Sorry to hear you feel this way about our services, this is very disappointing to hear. As mentioned we have fed back internally your concerns of the wording of the letter you received. 

We appreciate your feedback over the concerns you have with our equipment, we are always looking for ways to improve our customer's journey and experience with us. Glad to hear you have an in home set up that works for you. Please let us know if you are having any further issues or have any questions at all.
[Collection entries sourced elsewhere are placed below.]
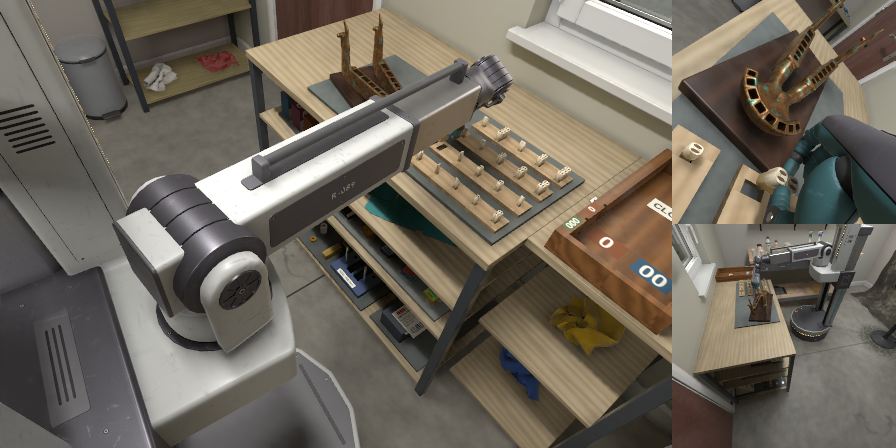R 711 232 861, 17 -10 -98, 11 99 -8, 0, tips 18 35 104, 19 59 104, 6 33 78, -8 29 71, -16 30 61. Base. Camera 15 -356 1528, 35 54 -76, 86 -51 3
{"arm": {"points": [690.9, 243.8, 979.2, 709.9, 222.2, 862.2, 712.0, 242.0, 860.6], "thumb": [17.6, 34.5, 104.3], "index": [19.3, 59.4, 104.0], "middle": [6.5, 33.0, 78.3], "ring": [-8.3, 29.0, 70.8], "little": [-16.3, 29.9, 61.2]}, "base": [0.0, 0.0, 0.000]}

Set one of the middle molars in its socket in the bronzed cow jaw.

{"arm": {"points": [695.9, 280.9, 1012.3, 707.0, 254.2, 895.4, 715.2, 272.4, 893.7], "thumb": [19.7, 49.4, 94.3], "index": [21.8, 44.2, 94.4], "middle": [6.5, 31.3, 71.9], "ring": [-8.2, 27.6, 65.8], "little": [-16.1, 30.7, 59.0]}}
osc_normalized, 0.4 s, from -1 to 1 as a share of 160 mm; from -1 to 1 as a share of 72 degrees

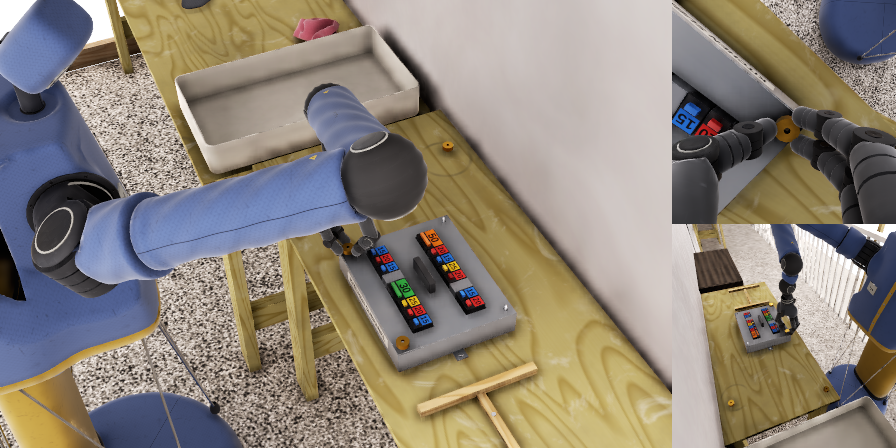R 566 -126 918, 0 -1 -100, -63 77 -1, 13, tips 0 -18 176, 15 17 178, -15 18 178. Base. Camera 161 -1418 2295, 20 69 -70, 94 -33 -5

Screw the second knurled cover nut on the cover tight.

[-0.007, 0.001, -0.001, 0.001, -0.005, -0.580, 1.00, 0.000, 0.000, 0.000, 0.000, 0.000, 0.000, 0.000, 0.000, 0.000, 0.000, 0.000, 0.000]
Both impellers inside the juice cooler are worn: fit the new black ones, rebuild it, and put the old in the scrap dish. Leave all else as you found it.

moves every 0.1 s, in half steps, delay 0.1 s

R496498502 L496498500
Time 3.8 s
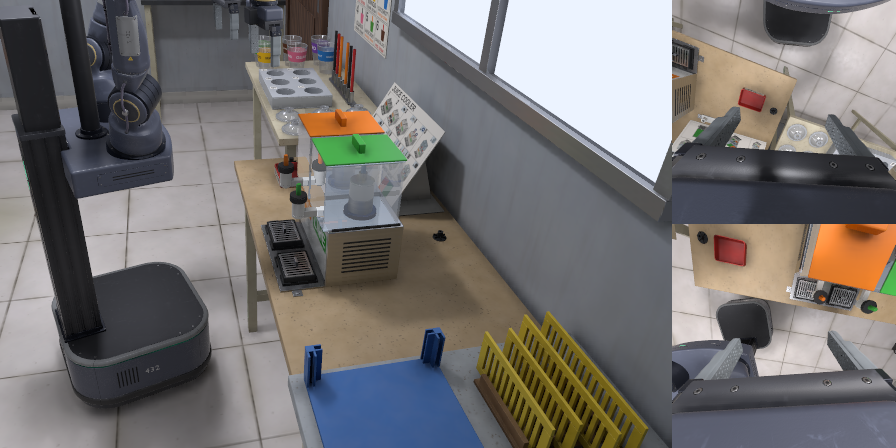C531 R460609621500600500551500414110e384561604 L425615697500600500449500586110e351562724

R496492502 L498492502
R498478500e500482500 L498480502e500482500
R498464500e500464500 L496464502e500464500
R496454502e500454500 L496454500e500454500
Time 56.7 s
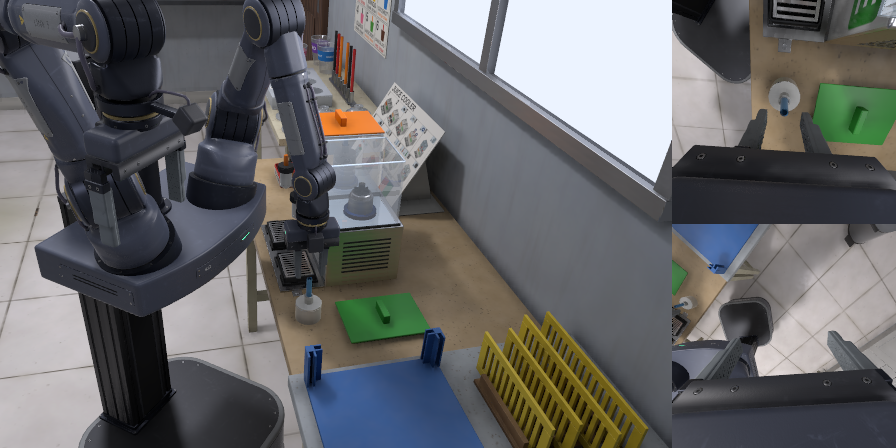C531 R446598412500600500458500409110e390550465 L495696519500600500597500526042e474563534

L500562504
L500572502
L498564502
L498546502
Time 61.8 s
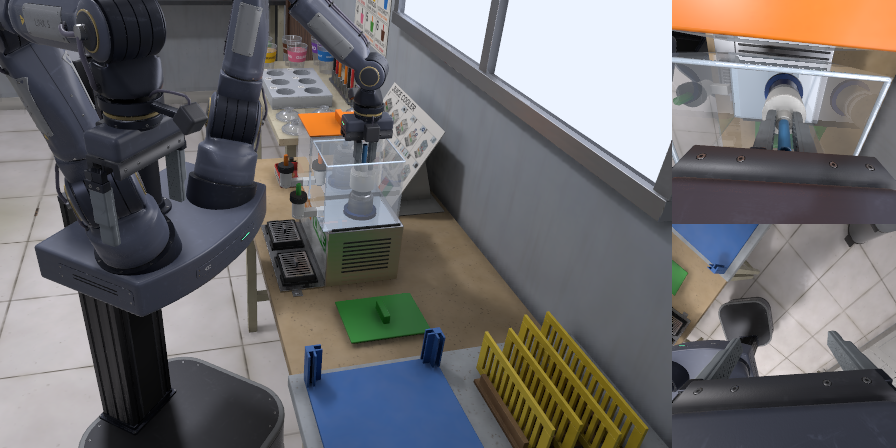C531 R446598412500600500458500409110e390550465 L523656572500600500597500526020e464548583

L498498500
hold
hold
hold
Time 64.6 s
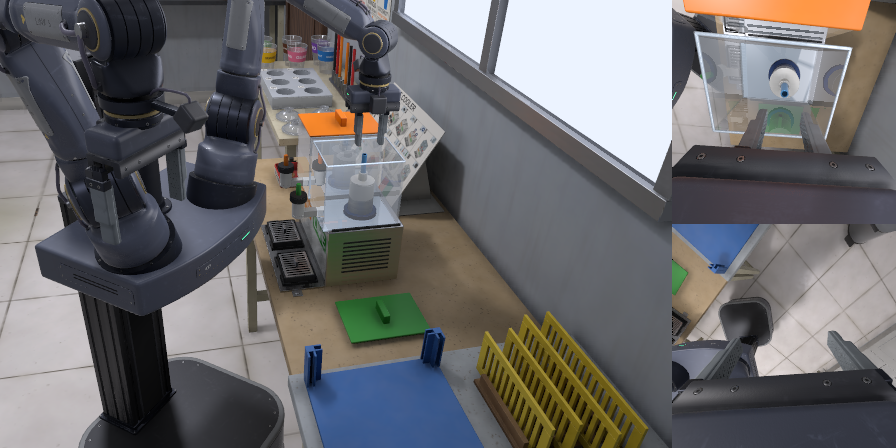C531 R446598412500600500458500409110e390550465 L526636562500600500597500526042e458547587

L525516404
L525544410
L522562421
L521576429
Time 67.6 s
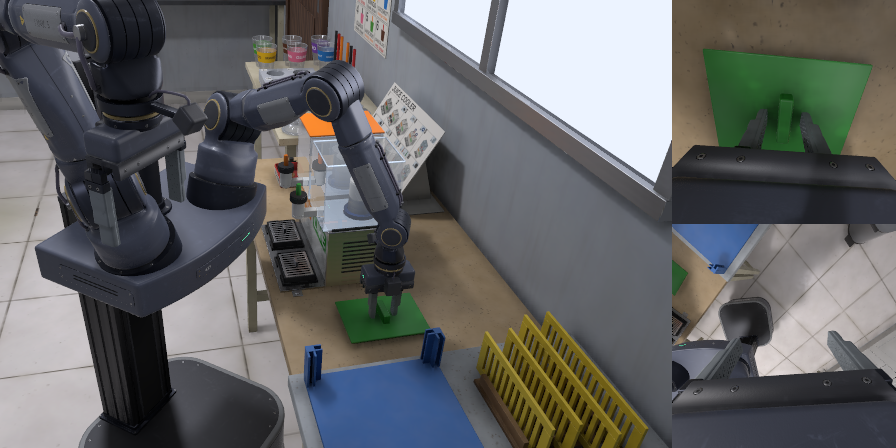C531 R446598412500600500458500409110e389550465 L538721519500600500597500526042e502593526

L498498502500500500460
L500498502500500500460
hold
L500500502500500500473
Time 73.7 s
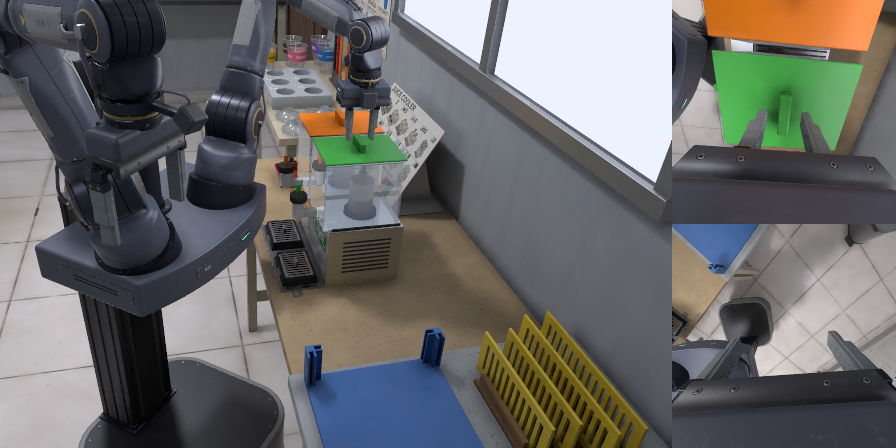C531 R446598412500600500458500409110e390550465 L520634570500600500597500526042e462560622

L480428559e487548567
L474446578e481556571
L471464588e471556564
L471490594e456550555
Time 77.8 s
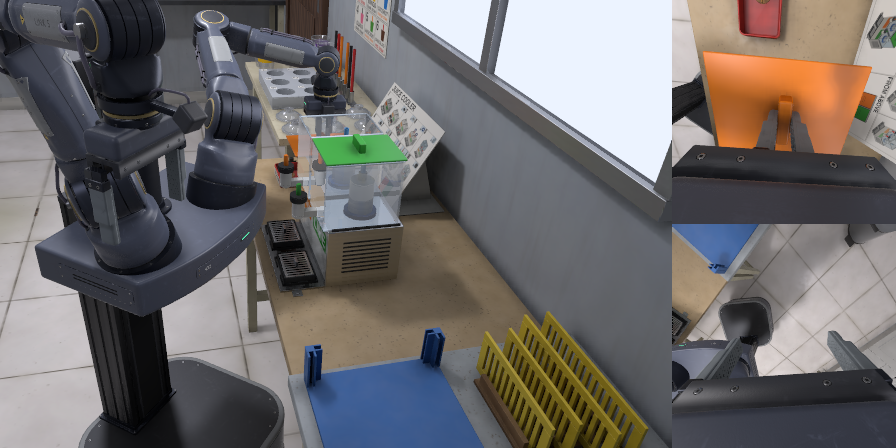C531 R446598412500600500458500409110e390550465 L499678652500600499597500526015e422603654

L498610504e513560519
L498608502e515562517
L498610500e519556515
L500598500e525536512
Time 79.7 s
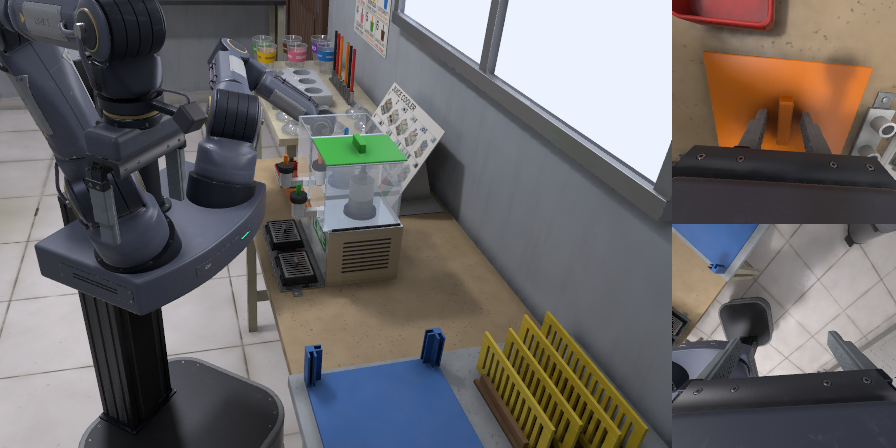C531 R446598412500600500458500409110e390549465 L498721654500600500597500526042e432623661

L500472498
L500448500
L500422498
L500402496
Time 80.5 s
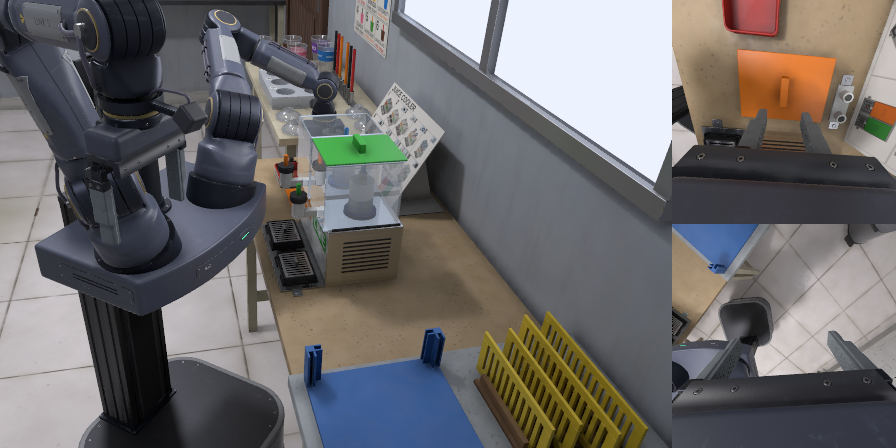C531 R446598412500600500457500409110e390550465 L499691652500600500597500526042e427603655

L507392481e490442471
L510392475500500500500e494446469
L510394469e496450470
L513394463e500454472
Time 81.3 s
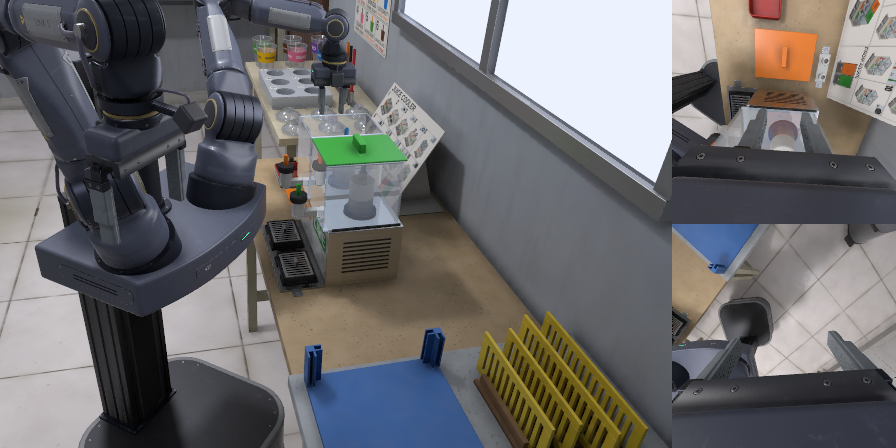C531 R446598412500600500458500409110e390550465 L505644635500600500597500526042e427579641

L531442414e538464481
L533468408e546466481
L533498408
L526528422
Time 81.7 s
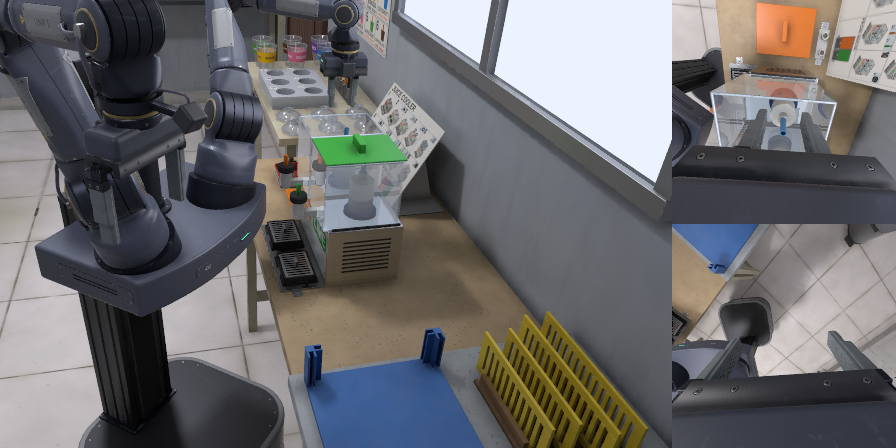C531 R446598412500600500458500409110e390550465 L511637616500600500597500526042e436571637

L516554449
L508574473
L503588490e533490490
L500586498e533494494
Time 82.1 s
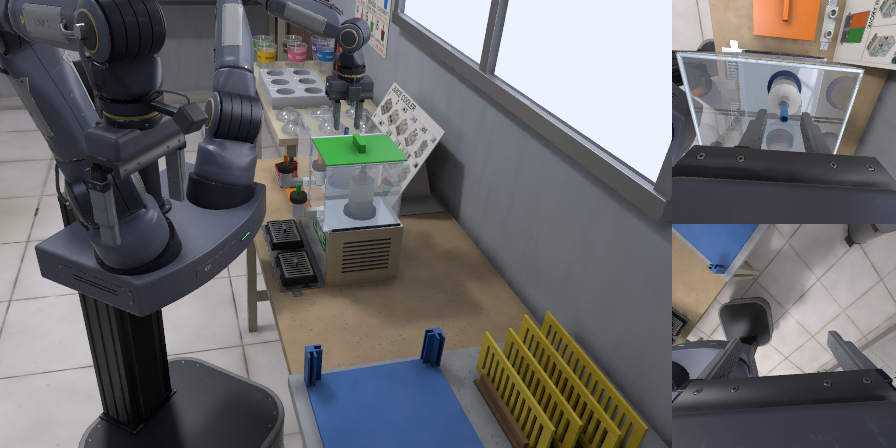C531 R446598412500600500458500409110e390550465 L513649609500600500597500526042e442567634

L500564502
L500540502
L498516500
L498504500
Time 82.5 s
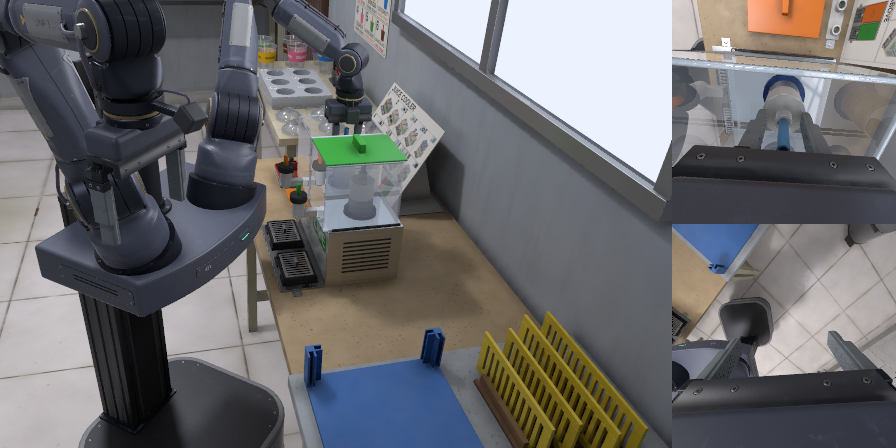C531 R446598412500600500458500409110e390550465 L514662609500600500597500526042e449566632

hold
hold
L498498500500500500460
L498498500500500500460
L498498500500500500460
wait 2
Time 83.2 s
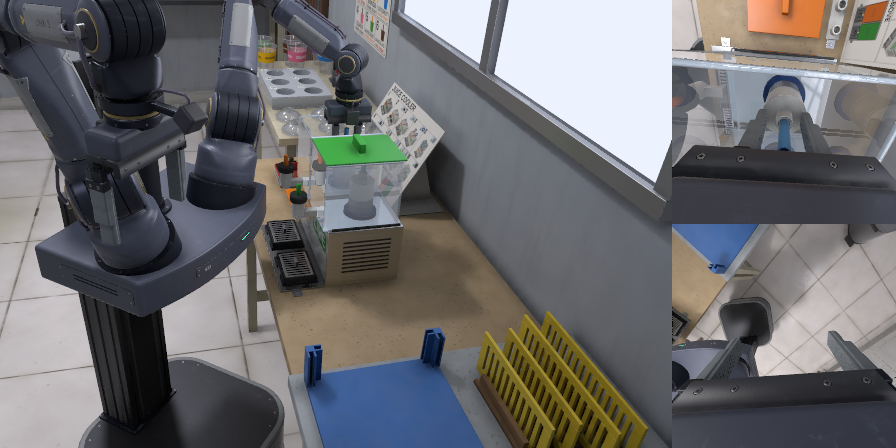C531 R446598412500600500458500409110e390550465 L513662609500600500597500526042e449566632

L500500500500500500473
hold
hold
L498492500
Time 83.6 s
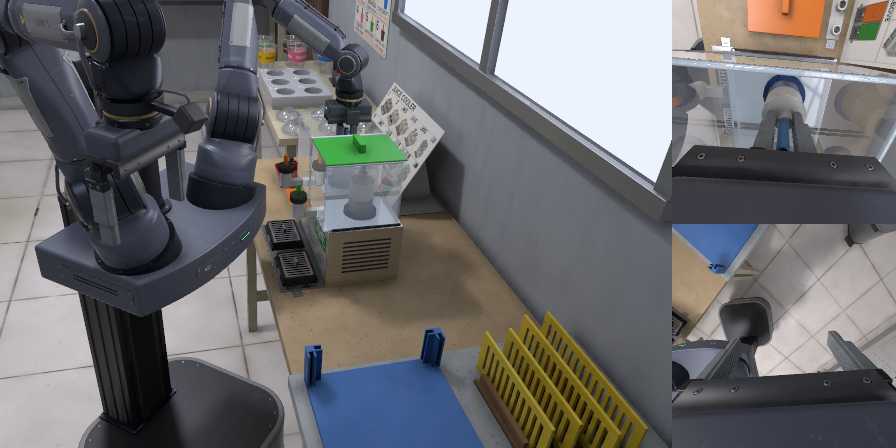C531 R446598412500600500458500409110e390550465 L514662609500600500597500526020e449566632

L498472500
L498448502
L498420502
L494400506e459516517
We'll be here to help on the community forums if needed. 

All the best,

So right now, Sat evening, I'm getting 20Mbit out of my usual 110Mbit using Ookla speedtest from a wired Linux box (as in cat6 Gbit to the router).

Server: Kubbur - London (id = 47380)
ISP: Virgin Media
Latency: 9.74 ms (2.64 ms jitter)
Download: 15.42 Mbps (data used: 22.1 MB)
Upload: 9.30 Mbps (data used: 4.4 MB)
Packet Loss: 0.0%
Result URL: https://www.speedtest.net/result/c/b532028a-6410-45d5-85d6-22bed9b729cf

I'll be unsurprised if I receive another snotty email about my participation in a DDOS attack in a few days. Which I can affirmatively say that I'm not. 1) look at the upstream, yeah, my entire nearly shock and awe 10Mbit up is there. Well done Virgin in 2021 (pathetic up speed, come on VM, are we still in 1999?).

2) The only wired devices are running Linux. All my wireless (some Windows, some Android, some Macs) devices can be seen explicitly on my Unifi console, none using more than 0.2Mbit.